Anyway, in the last section of the episode, Getty finds out that his grandson isn’t dead, and sets out for Rome. For all the silence, confusion, and miscommunication between the kidnappers and the Getty family, it proves weirdly easy for Getty to summon a meeting with at least some of the associated kidnappers, something I’m not sure if the show expects us to take as a sign of just how uninterested Getty was in actually taking care of this, or kind of a surreal example of Getty’s power and pull. It has the presumably unintentional effect of making long stretches of previous episodes feel a little pointless in retrospect, though.

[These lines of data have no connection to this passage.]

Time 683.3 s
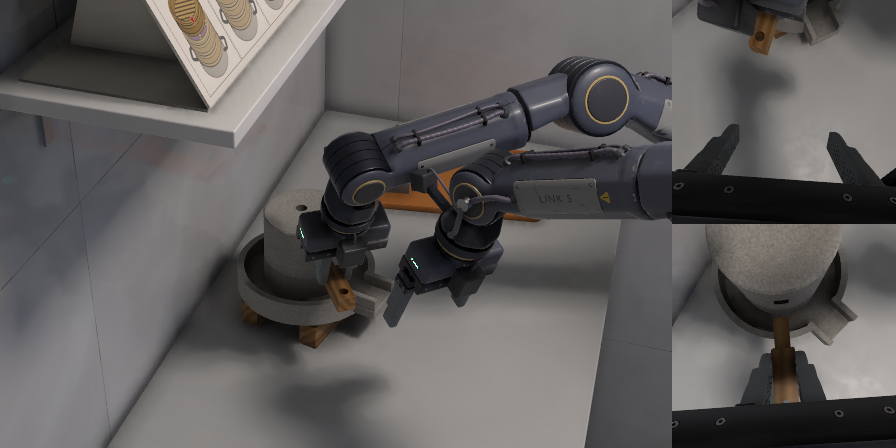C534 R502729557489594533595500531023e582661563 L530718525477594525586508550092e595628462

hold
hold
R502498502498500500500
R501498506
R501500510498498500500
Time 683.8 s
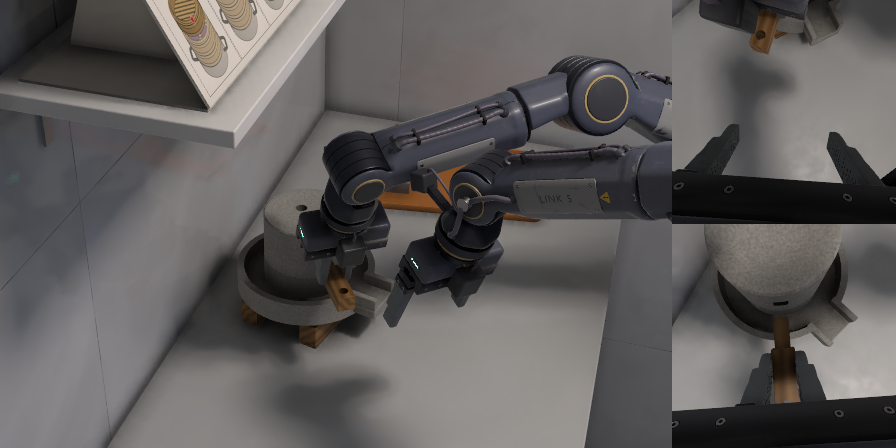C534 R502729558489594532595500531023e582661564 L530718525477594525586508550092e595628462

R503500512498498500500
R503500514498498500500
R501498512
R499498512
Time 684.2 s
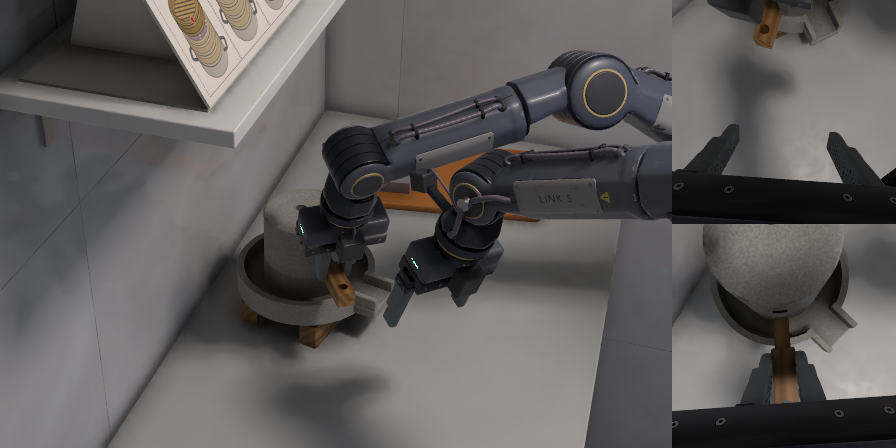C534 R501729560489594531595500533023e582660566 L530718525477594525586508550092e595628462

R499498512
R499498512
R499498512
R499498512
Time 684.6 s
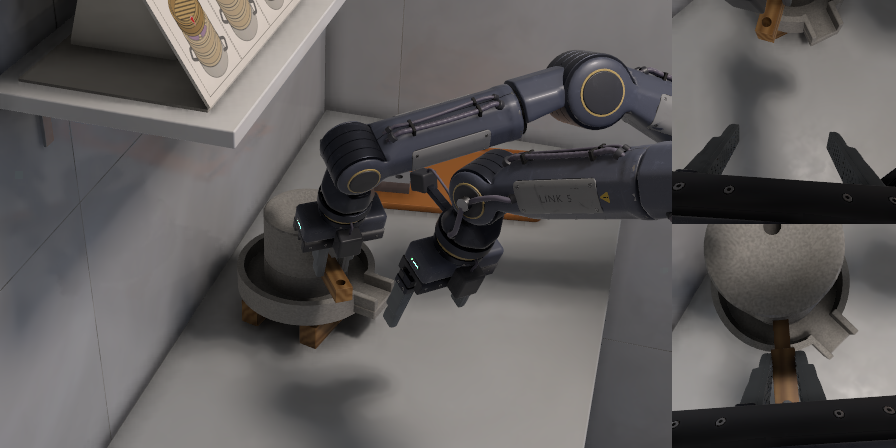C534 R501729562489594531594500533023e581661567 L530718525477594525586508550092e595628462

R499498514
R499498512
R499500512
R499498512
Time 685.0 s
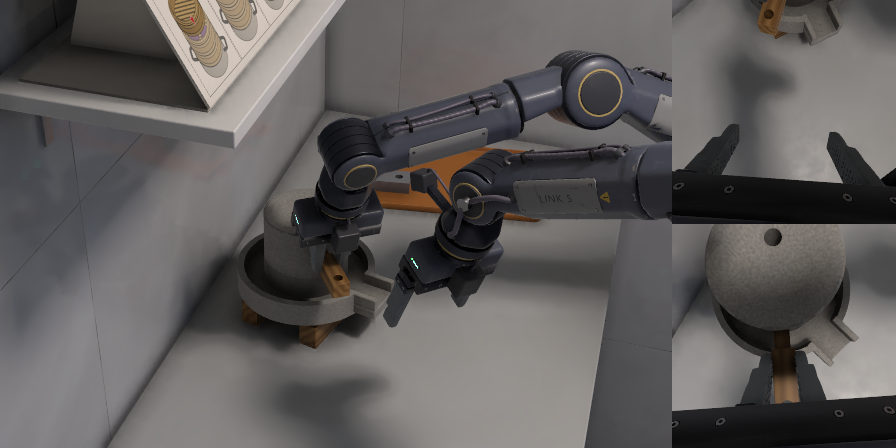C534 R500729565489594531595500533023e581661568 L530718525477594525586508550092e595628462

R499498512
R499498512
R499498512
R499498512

Getty negotiates (or as he says it, “nego-si-ates”) his way to a $5 million ransom. But he then takes some advice about his potential disowning of his family to his shriveled, embittered heart, and reveals to his own associates that he expects his son Paul to actually pay the ransom in question. This twist feels, however momentarily, like a sitcom, of all things. That’s not a complete knock on the show; it specifically feels like an Arrested Development episode where matters seem to resolve but a family member’s cunning, greed, or stubbornness will essentially undo everything that’s just been tied up, and that’s not a bad bit of TV to evoke. But on less complimentary terms, it’s reminiscent of one of those second-season Arrested episodes where which Bluth kid is in charge of the company rotates merrily, pointlessly, and constantly. Agreeing to a $5 million ransom and then asking someone who clearly doesn’t have the money to pay it is a total Bluth move. So maybe it turns out the Bluths were just ripping off the Getty family all along? However it shakes out, it leaves this week’s episode feeling a little like a well-wrought, often interesting, semi-pointless burn.

Stray observations:

  • This Week In All The Money: I’m getting worse at this check-in. I vaguely remember Ridley Scott’s movie having some moment where Getty wants his fuck-up son to (impossibly) take care of the ransom, but there’s way more emphasis on Little Paul’s mangled ear than there is on any corpse misidentification. This might be one area where the movie’s more condensed version makes more dramatic sense.
  • Van Tulleken’s claim to a total lack of fame: He wrote and directed a segment of the notoriously terrible comedy anthology feature Movie 43. I totally paid to see Movie 43 in a theater but I have almost no recollection of Van Tulleken’s “Machine Kids” segment, apparently a fake PSA about kids trapped in machines (like, inside arcade claw machines? Dishwashers? I really don’t know). This might be a good sign as I remember that horrible Hugh Jackman-with-testicles-on-his-chin “sketch” vividly. (I do also vaguely recall that a handful of Movie 43 sketches were actually kind of funny. Not “build a feature around this” funny, mind, but not quite testicles-on-chin terrible.)
  • Brendan Fraser gets kind of a mini-sequel to his “Lone Star” episode with a little anecdote combining his answer to a mafia flunkie’s question with old footage of both football and the Vietnam War. Cool but at the same time contributing to the episode’s slightly grab-baggy feel.
  • Is it weird that Donald Sutherland and especially Hilary Swank have only played supporting roles in most of the episodes so far? I mean, they’ve both had plenty to do, but enough characters have gotten large chunks of episodes devoted to them that it feels weird to not yet have a spotlight episode for Swank, especially given how heavily she figures into this one’s bits of plot. Maybe it’s still to come? But I’m getting the odd feeling that she won’t get a Fraser-style semi-solo episode at all.